On the return trip to India, the boat touched at Shanghai. There Dr. Misra, the ship’s physician, guided me to several curio shops, where I selected various presents for Sri Yukteswar and my family and friends. For Ananta I purchased a large carved bamboo piece. No sooner had the Chinese salesman handed me the bamboo souvenir than I dropped it on the floor, crying out, “I have bought this for my dear dead brother!”
A clear realization had swept over me that his soul was just being freed in the Infinite. The souvenir was sharply and symbolically cracked by its fall; amidst sobs, I wrote on the bamboo surface: “For my beloved Ananta, now gone.”

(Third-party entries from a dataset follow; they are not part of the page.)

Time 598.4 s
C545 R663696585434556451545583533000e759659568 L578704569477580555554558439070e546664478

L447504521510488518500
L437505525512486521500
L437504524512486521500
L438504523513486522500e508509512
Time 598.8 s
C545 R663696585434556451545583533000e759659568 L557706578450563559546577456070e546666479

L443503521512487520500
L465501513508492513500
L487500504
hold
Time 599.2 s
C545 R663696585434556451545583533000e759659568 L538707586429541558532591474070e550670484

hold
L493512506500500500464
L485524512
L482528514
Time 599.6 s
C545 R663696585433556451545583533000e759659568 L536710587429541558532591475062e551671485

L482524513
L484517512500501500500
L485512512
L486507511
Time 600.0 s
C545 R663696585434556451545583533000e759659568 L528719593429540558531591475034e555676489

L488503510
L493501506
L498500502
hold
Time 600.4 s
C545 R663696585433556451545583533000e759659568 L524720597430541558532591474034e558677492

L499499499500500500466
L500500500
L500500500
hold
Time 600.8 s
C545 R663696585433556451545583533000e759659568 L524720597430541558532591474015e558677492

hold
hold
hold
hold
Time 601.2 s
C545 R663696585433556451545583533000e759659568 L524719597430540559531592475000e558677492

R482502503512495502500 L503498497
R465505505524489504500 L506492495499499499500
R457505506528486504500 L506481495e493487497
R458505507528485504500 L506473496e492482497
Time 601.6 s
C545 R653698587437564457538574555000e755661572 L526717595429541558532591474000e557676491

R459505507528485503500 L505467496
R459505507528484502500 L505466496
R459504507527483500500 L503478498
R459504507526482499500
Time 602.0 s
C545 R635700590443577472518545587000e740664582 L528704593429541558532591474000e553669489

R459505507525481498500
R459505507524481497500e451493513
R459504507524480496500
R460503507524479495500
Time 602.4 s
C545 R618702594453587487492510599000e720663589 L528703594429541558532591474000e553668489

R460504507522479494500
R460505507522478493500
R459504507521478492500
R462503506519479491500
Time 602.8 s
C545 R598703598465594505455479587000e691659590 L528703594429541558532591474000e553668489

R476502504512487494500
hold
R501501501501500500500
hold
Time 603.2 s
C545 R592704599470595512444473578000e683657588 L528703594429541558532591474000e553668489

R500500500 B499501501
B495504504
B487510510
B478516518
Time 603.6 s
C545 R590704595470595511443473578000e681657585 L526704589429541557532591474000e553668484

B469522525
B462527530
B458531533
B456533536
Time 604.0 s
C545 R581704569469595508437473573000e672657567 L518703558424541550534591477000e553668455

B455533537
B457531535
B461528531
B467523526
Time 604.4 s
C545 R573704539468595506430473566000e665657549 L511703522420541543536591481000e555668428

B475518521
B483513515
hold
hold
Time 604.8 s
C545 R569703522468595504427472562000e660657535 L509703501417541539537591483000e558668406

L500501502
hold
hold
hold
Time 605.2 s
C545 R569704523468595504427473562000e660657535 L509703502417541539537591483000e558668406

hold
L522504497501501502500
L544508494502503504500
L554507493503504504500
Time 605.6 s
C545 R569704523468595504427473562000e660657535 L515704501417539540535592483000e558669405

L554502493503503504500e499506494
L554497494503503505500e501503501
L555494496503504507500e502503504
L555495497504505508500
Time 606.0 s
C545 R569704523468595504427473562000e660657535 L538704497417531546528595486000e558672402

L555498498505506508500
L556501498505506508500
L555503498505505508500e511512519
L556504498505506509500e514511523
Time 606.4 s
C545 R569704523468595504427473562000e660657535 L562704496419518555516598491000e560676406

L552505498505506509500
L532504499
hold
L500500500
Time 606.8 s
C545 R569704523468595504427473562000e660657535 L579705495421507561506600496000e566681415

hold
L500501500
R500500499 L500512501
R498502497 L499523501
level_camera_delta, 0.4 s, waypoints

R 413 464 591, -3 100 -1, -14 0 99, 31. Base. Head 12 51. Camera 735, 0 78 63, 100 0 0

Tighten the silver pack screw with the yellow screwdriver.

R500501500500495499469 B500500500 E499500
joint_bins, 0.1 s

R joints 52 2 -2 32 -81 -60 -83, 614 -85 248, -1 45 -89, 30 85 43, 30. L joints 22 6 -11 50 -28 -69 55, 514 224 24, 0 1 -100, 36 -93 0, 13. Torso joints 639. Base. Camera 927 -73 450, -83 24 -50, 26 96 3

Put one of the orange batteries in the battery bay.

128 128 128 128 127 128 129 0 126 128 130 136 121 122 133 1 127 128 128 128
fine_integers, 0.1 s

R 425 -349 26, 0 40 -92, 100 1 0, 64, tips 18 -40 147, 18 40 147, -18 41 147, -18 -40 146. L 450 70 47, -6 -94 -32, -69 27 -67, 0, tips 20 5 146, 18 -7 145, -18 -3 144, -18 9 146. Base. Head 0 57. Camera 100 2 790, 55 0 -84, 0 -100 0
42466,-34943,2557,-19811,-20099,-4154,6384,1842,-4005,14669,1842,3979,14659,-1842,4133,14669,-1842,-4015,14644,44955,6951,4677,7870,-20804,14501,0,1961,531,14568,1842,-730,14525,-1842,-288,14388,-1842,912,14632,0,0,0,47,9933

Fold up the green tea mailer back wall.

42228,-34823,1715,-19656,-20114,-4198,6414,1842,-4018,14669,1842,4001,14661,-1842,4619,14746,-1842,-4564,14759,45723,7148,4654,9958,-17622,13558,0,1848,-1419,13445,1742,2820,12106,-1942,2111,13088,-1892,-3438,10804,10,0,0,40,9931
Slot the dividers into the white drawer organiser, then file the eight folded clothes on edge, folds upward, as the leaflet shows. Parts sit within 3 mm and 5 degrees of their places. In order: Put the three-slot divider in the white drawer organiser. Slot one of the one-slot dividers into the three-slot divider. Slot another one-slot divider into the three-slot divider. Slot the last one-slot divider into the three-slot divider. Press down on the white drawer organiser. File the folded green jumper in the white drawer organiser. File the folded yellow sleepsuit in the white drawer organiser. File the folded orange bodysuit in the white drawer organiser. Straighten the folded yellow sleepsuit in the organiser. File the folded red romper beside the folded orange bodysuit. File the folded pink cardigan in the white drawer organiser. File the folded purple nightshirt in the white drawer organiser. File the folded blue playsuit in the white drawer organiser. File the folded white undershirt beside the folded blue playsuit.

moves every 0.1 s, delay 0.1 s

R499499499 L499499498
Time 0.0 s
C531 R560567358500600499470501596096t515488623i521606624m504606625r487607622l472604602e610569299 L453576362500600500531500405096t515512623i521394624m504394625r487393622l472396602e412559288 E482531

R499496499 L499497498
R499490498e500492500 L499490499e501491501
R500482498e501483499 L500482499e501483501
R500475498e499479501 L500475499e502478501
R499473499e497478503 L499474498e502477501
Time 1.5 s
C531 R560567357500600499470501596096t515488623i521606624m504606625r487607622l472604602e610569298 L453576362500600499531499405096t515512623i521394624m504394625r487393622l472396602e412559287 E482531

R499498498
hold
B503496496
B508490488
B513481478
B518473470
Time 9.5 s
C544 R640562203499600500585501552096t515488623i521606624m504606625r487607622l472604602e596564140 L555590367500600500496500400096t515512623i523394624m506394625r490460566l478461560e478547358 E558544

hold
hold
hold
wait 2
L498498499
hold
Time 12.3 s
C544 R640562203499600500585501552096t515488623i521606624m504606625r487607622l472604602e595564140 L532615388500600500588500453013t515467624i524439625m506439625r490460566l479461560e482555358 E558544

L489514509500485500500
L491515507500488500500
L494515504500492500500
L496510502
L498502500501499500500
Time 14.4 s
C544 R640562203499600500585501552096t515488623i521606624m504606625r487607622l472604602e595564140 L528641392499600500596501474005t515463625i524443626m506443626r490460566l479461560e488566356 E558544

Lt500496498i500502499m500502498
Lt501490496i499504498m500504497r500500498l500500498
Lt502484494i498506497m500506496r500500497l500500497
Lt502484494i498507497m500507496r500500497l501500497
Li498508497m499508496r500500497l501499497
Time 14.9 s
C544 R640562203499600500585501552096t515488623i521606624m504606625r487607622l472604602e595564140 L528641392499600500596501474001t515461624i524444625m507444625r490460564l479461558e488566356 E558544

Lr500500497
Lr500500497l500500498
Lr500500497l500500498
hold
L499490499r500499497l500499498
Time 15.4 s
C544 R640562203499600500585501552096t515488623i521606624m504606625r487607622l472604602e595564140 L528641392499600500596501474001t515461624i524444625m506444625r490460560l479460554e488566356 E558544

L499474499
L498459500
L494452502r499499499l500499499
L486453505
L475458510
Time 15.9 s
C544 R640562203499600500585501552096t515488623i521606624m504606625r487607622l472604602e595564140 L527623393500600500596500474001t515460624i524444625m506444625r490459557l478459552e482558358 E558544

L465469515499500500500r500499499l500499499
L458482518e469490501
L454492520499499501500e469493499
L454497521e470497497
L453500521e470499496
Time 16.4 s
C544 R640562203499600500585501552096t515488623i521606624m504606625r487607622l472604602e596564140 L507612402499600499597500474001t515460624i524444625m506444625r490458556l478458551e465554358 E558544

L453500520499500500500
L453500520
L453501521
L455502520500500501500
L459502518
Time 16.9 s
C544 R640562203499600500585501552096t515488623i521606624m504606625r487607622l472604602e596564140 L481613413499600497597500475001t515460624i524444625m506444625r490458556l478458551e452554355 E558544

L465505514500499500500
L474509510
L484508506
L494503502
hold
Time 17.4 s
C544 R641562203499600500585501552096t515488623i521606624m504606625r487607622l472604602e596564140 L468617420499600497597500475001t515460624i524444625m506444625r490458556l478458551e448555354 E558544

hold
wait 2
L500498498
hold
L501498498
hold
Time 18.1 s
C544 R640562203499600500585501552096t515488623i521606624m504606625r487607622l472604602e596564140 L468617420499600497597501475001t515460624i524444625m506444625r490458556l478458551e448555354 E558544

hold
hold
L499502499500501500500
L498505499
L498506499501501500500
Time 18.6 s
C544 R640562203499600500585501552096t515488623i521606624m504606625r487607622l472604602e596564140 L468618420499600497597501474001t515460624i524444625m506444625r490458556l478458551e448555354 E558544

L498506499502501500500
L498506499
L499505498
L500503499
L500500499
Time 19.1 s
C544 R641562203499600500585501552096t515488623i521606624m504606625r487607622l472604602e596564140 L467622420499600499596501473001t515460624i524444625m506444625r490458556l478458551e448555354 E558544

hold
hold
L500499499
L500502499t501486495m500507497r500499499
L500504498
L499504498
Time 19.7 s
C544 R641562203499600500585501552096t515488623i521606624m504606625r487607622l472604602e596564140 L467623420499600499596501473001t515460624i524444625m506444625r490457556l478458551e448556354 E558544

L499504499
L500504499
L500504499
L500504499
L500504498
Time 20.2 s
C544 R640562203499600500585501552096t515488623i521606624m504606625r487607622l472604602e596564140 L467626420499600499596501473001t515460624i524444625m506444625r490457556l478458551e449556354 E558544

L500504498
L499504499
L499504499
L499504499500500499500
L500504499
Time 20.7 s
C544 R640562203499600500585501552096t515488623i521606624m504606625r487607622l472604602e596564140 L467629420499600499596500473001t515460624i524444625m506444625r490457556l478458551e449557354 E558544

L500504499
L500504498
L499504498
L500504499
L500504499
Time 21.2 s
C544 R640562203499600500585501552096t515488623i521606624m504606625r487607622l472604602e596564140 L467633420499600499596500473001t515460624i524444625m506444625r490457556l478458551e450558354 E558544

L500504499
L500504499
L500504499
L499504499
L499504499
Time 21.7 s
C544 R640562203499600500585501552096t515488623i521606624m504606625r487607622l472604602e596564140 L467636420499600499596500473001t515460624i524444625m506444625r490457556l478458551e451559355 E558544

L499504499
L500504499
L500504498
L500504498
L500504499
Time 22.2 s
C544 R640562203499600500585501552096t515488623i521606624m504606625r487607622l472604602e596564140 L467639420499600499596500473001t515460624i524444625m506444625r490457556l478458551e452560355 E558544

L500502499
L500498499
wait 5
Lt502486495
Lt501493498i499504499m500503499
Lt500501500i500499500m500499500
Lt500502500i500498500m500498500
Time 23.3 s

My companion, the doctor, was observing these proceedings with a sardonic smile.
“Save your tears,” he remarked. “Why shed them until you are sure he is dead?”
When our boat reached Calcutta, Dr. Misra again accompanied me. My youngest brother Bishnu was waiting to greet me at the dock.
“I know Ananta has departed this life,” I said to Bishnu, before he had had time to speak. “Please tell me, and the doctor here, when Ananta died.”
Bishnu named the date, which was the very day that I had bought the souvenirs in Shanghai.
“Look here!” Dr. Misra ejaculated. “Don’t let any word of this get around! The professors will be adding a year’s study of mental telepathy to the medical course, which is already long enough!”
Father embraced me warmly as I entered our Gurpar Road home. “You have come,” he said tenderly. Two large tears dropped from his eyes. Ordinarily undemonstrative, he had never before shown me these signs of affection. Outwardly the grave father, inwardly he possessed the melting heart of a mother. In all his dealings with the family, his dual parental role was distinctly manifest.
Soon after Ananta’s passing, my younger sister Nalini was brought back from death’s door by a divine healing. Before relating the story, I will refer to a few phases of her earlier life.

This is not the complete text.